The system is developed using Python 3.12, based on the Ultralytics YOLO12 deep learning framework to achieve object detection, using PySide6 (Qt for Python) to build a modern graphical user interface, using OpenCV for image and video processing, using DetectWorker multi-threaded asynchronous processing technology to ensure interface fluency, and using SQLite database to achieve persistent data storage and query, the system architecture is clear, Modular design for easy function expansion and maintenance.

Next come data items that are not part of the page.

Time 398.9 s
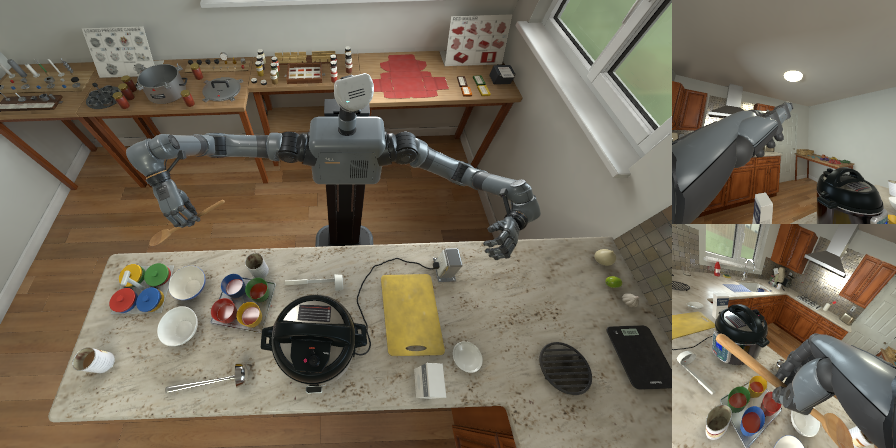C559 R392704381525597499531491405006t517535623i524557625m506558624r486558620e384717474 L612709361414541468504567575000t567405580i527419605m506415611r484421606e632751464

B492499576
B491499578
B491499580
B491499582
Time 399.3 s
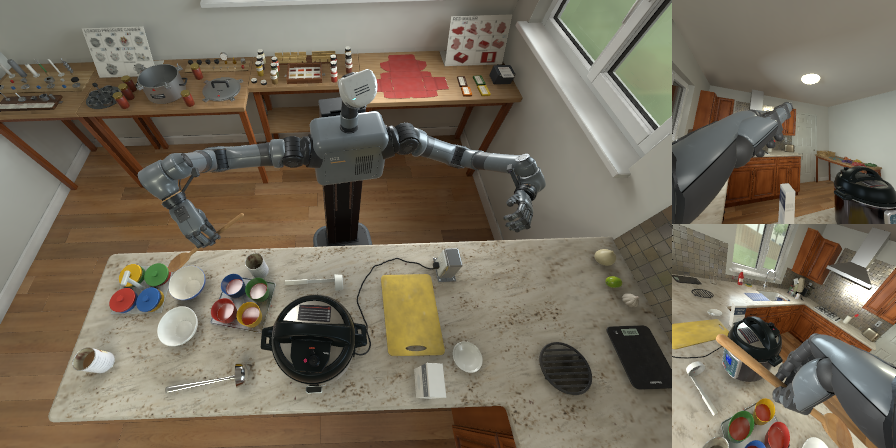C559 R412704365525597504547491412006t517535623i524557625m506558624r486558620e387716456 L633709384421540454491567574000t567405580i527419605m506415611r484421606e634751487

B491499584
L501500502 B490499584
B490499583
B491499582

Fig.5 General flow chart of the test cheating abnormal behavior detection and analysis system

System advantages:

Based on the YOLO12 deep learning model, this system realizes the intelligent identification and analysis of abnormal behavior in the exam. The system adopts YOLO12n lightweight detection network, which achieves mAP@0.5 = 99.50% and mAP@0.5: 0.95 = 99.48% recognition accuracy on the verification set, with an accuracy rate of 99.86% and a recall rate of 99.69%, and the number of model parameters is only 2.6M, the computational amount is 6.7 GFLOPs, and the model file is 5.5MB, which is suitable for edge device deployment. It supports real-time video stream processing, built-in FPS monitoring and inference time statistics, and supports GPU acceleration for smooth response. It provides two recognition modes: video file and real-time camera, and is equipped with data statistical analysis and visualization functions to meet the needs of examination room monitoring application scenarios.

Run the show

The system interface is divided into three areas: function buttons and parameter settings on the left, central recognition screen display, and statistical information and record management on the right, providing complete functions such as video/real-time recognition, data analysis, result display, and record query.

Detection effect display

Login Interface:

图6 登录主界面

用户登录界面,展示系统入口

Figure 7 Registration main interface

User registration interface, new users create an account

System Operation Module:

Figure 8 The main interface of the system

图9 视频检测:提前作答

Figure 10 Video detection: Delivering suspicious items

Figure 11 Video detection: Picking up suspicious items

Figure 12 Video detection: raise hand (teacher needs to determine the compliance of behavior on the spot)

Figure 13 Video detection: Candidates enter and exit the examination room midway

Figure 14 Video detection: Exam standing

Figure 15 Video inspection: Hand under the table and bury head

Figure 16 Video detection: Head tilted backward

Figure 17 Video detection: destroy the test paper

声明:本站所有文章,如无特殊说明或标注,均为本站原创发布。任何个人或组织,在未征得本站同意时,禁止复制、盗用、采集、发布本站内容到任何网站、书籍等各类媒体平台。如若本站内容侵犯了原著者的合法权益,可联系我们进行处理。